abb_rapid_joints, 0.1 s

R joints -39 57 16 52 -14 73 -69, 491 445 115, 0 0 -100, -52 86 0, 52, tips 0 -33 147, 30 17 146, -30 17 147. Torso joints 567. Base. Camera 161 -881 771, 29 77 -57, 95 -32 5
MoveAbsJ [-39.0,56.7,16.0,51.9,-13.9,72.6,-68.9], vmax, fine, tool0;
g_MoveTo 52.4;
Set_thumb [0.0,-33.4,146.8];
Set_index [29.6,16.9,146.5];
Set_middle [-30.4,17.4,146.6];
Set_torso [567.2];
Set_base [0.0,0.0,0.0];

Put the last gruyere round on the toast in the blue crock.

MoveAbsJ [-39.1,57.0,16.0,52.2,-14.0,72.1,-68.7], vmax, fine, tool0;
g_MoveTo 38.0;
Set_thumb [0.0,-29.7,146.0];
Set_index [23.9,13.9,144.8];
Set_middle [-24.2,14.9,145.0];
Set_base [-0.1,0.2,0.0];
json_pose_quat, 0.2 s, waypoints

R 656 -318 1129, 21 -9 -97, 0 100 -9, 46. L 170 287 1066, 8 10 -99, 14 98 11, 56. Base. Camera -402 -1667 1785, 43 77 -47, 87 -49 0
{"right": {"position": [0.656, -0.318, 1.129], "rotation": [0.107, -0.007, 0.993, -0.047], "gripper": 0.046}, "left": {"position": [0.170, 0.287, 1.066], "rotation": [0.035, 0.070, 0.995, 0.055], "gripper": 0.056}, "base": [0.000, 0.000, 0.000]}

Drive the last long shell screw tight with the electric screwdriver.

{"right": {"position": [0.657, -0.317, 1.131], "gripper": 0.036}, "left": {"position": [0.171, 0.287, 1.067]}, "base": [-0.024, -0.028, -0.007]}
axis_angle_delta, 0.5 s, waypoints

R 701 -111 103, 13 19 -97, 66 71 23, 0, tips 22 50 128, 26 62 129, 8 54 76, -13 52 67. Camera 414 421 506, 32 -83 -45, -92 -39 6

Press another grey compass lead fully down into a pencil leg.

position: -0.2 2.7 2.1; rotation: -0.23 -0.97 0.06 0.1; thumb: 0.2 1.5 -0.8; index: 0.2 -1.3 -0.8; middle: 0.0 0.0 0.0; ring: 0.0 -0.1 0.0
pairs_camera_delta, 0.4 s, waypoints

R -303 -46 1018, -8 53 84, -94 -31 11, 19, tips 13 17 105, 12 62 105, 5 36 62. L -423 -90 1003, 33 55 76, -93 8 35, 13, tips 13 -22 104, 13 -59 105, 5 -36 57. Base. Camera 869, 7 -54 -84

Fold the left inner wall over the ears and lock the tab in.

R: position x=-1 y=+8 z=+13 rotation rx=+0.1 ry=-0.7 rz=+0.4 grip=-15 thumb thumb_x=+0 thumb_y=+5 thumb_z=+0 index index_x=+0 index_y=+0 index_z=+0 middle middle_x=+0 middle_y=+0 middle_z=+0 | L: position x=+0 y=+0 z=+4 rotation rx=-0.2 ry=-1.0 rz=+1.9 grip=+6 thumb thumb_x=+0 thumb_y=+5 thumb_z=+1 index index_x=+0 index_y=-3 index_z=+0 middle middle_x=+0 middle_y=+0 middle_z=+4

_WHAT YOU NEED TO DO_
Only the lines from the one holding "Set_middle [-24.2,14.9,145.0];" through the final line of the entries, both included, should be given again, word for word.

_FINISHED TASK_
Set_middle [-24.2,14.9,145.0];
Set_base [-0.1,0.2,0.0];
json_pose_quat, 0.2 s, waypoints

R 656 -318 1129, 21 -9 -97, 0 100 -9, 46. L 170 287 1066, 8 10 -99, 14 98 11, 56. Base. Camera -402 -1667 1785, 43 77 -47, 87 -49 0
{"right": {"position": [0.656, -0.318, 1.129], "rotation": [0.107, -0.007, 0.993, -0.047], "gripper": 0.046}, "left": {"position": [0.170, 0.287, 1.066], "rotation": [0.035, 0.070, 0.995, 0.055], "gripper": 0.056}, "base": [0.000, 0.000, 0.000]}

Drive the last long shell screw tight with the electric screwdriver.

{"right": {"position": [0.657, -0.317, 1.131], "gripper": 0.036}, "left": {"position": [0.171, 0.287, 1.067]}, "base": [-0.024, -0.028, -0.007]}
axis_angle_delta, 0.5 s, waypoints

R 701 -111 103, 13 19 -97, 66 71 23, 0, tips 22 50 128, 26 62 129, 8 54 76, -13 52 67. Camera 414 421 506, 32 -83 -45, -92 -39 6

Press another grey compass lead fully down into a pencil leg.

position: -0.2 2.7 2.1; rotation: -0.23 -0.97 0.06 0.1; thumb: 0.2 1.5 -0.8; index: 0.2 -1.3 -0.8; middle: 0.0 0.0 0.0; ring: 0.0 -0.1 0.0
pairs_camera_delta, 0.4 s, waypoints

R -303 -46 1018, -8 53 84, -94 -31 11, 19, tips 13 17 105, 12 62 105, 5 36 62. L -423 -90 1003, 33 55 76, -93 8 35, 13, tips 13 -22 104, 13 -59 105, 5 -36 57. Base. Camera 869, 7 -54 -84

Fold the left inner wall over the ears and lock the tab in.

R: position x=-1 y=+8 z=+13 rotation rx=+0.1 ry=-0.7 rz=+0.4 grip=-15 thumb thumb_x=+0 thumb_y=+5 thumb_z=+0 index index_x=+0 index_y=+0 index_z=+0 middle middle_x=+0 middle_y=+0 middle_z=+0 | L: position x=+0 y=+0 z=+4 rotation rx=-0.2 ry=-1.0 rz=+1.9 grip=+6 thumb thumb_x=+0 thumb_y=+5 thumb_z=+1 index index_x=+0 index_y=-3 index_z=+0 middle middle_x=+0 middle_y=+0 middle_z=+4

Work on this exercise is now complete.